Detective Jones Cooper came to our house the day after the art room fire. It was Sunday morning, and I was playing video games. My dad was reading the paper. We were both feeling down because we'd been to see my mother the day before and it hadn't gone well. It seemed like she was never going to be able to come home.
“I want to die, Nick,” she said. “Why didn't they let me die?”
“We have a son,” he whispered to her. I was sitting right there, playing my Game Boy. Maybe they thought I couldn't hear them; maybe they were just too far gone in their own unhappiness to care. “He needs you.
I
need you.”
“I don't even exist,” she said. “I'm a ghost.”
“Don't say that,” my father said. “Please.”
My father and I went out to dinner that night, him staring at his food, me shoveling it in, not talking. We hadn't really talked since the blowout we'd had after my last visit with Dr. Crown. And I hadn't been back to art class. Miss Rose showed my father my work, then he and Dr. Crown had used it against me to get inside my head. I hated them all. The only person I was still talking to was my grandmother, and she was around less and less. Who could blame her?
When the knock came at the front door, something inside me went cold. I got up and left the room, went upstairs, and closed my door. My father had bought me an artist's draft table for Christmas. And that's where I spent my time when I wasn't plastered to the television. I stood at my window and saw a squad car, as well as Cooper's maroon SUV. My stomach bottomed out. What had she done now?
I heard the door open and close downstairs. And then there was silence, a stretching silence that went on too long. Finally, I crept from my room and stood on the landing, listening.
“This is the second arson attempt in The Hollows in under a year,” I heard Cooper say. “Both of which followed an altercation with your son. Ian is going to need to come in for questioning.”
“This is ridiculous,” my father said. “You
know
us.”
“I'm sorry, man,” said Cooper. “This isn't personal.”
They let me ride in my father's car, though I would have preferred the squad car. I'd never been in one, and I was childish enough to think it would have been cool. The gravity of the situation hadn't dawned on me. And to be honest, a kind of apathy had settled. Too much stress, unhappiness, loneliness. I was shutting down in significant ways.
It must have showed, because Cooper was different with me during this second questioning. He was more distant, treating me less like a troubled kid needing his help and more like an adult suspected of a serious crime. The gloves were off. He walked me through the station and led me to an interrogation room, a gray room without windows. We sat with a narrow metal table between us. My father stood in the corner.
“What did you and Miss Rose argue about?” Cooper asked.
There had been an argument; I remembered that much. I remembered that I wanted to confront her. Dr. Crown said that I had a right to talk about my feelings, that I didn't have to keep them buried down deep.
Because feelings don't stay down. Unexpressed anger and sorrow have a way of finding unhealthy releases if suppressed.

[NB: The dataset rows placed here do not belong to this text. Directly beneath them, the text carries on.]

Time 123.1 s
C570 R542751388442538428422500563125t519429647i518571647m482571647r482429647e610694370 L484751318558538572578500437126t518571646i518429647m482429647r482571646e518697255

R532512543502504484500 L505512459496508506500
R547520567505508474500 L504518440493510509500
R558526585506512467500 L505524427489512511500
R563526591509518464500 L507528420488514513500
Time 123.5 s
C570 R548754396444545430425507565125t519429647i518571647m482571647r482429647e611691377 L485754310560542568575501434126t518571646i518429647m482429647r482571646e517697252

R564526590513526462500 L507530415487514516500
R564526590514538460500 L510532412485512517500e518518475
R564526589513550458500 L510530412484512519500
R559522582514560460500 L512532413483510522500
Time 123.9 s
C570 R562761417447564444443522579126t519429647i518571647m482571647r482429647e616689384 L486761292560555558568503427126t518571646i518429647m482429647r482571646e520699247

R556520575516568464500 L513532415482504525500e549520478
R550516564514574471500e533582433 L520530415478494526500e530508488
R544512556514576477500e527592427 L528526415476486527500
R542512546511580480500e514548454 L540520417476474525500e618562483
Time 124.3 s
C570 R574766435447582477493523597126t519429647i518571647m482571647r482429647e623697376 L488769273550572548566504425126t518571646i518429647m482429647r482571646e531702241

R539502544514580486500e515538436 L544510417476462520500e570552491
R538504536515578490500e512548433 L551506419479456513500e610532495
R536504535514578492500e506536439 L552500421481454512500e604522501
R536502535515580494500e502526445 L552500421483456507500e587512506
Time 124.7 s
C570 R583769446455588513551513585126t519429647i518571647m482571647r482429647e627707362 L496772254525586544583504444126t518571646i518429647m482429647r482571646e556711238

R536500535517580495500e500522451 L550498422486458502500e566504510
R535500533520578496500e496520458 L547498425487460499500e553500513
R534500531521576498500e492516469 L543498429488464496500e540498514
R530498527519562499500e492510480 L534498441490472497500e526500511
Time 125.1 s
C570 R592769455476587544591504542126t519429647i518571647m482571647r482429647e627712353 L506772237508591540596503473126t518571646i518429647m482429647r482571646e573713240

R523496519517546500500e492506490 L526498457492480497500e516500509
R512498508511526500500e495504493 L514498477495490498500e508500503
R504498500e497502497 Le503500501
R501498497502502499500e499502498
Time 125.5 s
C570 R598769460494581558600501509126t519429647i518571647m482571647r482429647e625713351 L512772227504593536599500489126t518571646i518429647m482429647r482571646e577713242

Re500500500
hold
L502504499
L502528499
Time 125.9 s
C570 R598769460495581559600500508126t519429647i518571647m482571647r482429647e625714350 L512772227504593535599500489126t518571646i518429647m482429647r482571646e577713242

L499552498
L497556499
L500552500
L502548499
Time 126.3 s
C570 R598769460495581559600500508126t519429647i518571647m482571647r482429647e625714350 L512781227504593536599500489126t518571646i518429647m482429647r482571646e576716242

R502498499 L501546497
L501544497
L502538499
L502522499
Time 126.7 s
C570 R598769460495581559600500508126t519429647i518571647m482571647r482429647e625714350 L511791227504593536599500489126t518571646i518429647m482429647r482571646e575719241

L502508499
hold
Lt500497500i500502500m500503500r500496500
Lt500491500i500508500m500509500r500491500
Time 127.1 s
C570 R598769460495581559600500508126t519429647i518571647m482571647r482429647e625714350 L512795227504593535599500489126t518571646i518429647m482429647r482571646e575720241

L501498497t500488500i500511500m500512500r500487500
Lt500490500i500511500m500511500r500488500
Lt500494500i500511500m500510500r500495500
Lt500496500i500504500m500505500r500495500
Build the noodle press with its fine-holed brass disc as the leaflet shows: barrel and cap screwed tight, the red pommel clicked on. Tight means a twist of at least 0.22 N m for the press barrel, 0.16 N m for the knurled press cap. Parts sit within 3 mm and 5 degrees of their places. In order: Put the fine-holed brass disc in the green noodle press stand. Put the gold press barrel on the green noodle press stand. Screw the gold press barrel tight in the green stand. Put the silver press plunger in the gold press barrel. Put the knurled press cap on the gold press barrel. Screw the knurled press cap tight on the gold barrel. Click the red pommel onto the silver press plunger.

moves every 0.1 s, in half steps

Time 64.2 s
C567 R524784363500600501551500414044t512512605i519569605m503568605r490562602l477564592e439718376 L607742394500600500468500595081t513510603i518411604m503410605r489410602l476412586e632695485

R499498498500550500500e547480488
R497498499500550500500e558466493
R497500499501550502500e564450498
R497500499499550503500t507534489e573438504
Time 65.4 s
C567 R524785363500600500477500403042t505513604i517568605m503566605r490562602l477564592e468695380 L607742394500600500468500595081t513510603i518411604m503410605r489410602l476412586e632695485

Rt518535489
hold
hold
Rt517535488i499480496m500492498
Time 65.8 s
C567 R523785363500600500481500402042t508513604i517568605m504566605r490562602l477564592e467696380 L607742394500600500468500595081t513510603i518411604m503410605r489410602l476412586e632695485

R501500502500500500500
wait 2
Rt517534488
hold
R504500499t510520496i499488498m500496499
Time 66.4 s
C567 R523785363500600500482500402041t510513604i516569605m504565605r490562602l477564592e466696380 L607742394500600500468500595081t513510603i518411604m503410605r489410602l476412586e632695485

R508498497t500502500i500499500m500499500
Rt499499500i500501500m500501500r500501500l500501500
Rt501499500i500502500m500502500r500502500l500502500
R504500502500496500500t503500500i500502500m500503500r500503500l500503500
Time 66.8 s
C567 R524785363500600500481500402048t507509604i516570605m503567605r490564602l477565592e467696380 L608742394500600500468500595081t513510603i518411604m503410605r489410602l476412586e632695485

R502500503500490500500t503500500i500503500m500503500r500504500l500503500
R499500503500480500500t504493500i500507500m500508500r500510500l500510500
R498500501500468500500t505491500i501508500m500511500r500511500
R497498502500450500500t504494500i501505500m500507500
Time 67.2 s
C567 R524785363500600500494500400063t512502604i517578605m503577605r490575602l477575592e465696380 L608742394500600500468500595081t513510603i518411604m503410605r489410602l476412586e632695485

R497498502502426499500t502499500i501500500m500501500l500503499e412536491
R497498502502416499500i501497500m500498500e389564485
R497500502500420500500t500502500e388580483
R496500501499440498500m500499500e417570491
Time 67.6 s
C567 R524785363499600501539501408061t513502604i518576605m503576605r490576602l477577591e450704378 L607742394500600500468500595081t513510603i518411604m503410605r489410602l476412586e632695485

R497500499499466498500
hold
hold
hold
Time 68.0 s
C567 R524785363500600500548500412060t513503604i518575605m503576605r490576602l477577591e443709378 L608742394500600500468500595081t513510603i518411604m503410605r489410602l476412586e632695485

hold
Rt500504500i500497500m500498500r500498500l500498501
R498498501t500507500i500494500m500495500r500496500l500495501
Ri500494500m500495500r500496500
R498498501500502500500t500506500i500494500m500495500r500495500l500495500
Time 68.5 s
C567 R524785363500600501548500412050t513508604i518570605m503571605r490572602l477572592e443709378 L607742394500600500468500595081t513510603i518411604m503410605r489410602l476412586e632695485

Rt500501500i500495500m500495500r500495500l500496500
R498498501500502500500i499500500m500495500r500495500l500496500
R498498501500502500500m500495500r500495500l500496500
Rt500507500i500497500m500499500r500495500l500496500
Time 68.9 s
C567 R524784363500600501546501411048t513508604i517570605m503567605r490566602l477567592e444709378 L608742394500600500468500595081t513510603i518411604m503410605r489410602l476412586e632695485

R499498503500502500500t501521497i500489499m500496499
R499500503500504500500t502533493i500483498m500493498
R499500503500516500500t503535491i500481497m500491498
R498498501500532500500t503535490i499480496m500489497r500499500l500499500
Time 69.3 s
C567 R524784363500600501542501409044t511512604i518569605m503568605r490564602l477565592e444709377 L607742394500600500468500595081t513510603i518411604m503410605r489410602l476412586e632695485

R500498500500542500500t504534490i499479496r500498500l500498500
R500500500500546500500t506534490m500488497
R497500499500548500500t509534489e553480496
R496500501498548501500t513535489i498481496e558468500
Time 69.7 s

“She showed my drawings to my father.”
“And you didn't want her to do that?” He raised his eyebrows, as if musing, trying to understand.
“No.”
“Why not?”
“My drawings are private.” I could feel the anger start to come alive. There was a tightness in my throat, a little race in my pulse.
“But it was parents' night. Your dad came to see your work, right?”
“She didn't ask me if she could display them for parents' night. I would have said no, if she'd asked.”
He nodded, rubbed the crown of his head. He settled back into his chair.
“I can see why that would upset you. I think I would be angry, too. You argued about it?”
I shrugged. The truth was, I didn't exactly remember what happened. I went to art class, same as always. When I saw her, I felt the rise of anger, the sting of betrayal.
“Ian,” she'd said. She'd worn that warm smile. Her raven curls were pulled back, her dark eyes always looked like she was just about to cry from happiness. “Your father was so impressed with your work.”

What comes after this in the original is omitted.